Ann Cardiothorac Surg. 2015 Sep;4(5):411-6. doi: 10.3978/j.issn.2225-319X.2015.04.11.

Abstract

Ischemic mitral regurgitation (IMR) is a subset of functional mitral regurgitation (MR) that has the potential to impact an increasing number of patients in the future. This is in the context of a worldwide population, which continues to live longer with improved survival after myocardial infarction. Substantial data have accumulated over the past few decades demonstrating the negative effects of IMR. Further, significant research has been done to define the optimal surgical approach and several studies have compared mitral repair versus replacement for patients with severe mitral regurgitation (SMR). Studies supporting performance of mitral repair cite superior operative morbidity and mortality rates, while proponents of mitral replacement cite improved long-term durability and correction of MR. Lack of clinically robust Level I randomized controlled trial data have curtailed attempts to better define appropriate surgical treatment allocation over the past few decades.
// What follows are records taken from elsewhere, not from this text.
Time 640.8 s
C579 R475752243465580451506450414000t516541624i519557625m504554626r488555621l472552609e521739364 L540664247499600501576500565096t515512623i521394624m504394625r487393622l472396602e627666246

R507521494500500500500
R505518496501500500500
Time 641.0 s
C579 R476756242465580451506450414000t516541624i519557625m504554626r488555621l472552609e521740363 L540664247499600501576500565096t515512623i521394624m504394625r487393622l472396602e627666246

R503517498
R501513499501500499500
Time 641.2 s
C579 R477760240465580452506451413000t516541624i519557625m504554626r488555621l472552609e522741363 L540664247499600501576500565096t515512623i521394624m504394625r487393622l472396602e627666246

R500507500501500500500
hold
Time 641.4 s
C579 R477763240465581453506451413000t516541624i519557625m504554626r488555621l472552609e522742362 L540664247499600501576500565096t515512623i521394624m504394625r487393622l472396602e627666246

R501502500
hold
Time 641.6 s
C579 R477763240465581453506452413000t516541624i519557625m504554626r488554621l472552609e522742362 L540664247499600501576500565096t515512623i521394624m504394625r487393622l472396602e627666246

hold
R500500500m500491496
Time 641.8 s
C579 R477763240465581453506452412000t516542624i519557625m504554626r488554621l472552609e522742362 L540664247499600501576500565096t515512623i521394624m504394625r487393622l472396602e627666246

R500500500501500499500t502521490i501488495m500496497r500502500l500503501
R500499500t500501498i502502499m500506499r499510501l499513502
Recently, however, the Cardiothoracic Surgical Trials Network (CTSN) conducted the first randomized controlled trial, funded by the National Heart, Lung, and Blood Institute, the National Institute for Neurological Diseases and Stroke and the Canadian Institute for Health Research, to compare the performance of mitral repair versus replacement for SMR. Herein, the present review describes the design, results and implications of the CTSN SMR trial and its efforts to identify the most efficacious surgical approach to SMR. This review also describes CTSN investigation to predict the recurrence of MR after mitral repair.

摘要

缺血性二尖瓣反流(IMR)是功能性二尖瓣反流(MR)的一个子集,未来可能会影响越来越多的患者。这是在全球人口的背景下,心肌梗死后生存率提高,人们的寿命不断延长。在过去几十年中积累了大量数据,证明了IMR的负面影响。此外,已经进行了大量研究来确定最佳手术方法,并且有几项研究比较了严重二尖瓣反流(SMR)患者的二尖瓣修复与置换。支持二尖瓣修复的研究指出手术发病率和死亡率较低,而二尖瓣置换的支持者则指出长期耐用性提高和MR得到纠正。在过去几十年中,由于缺乏临床强有力的一级随机对照试验数据,限制了更好地确定合适手术治疗分配的尝试。然而,最近,心胸外科试验网络(CTSN)进行了第一项随机对照试验,由美国国立心肺血液研究所、美国国立神经疾病和中风研究所以及加拿大卫生研究院资助,比较SMR患者二尖瓣修复与置换的效果。在此,本综述描述了CTSN SMR试验的设计、结果和意义,以及其确定SMR最有效手术方法的努力。本综述还描述了CTSN预测二尖瓣修复后MR复发的研究。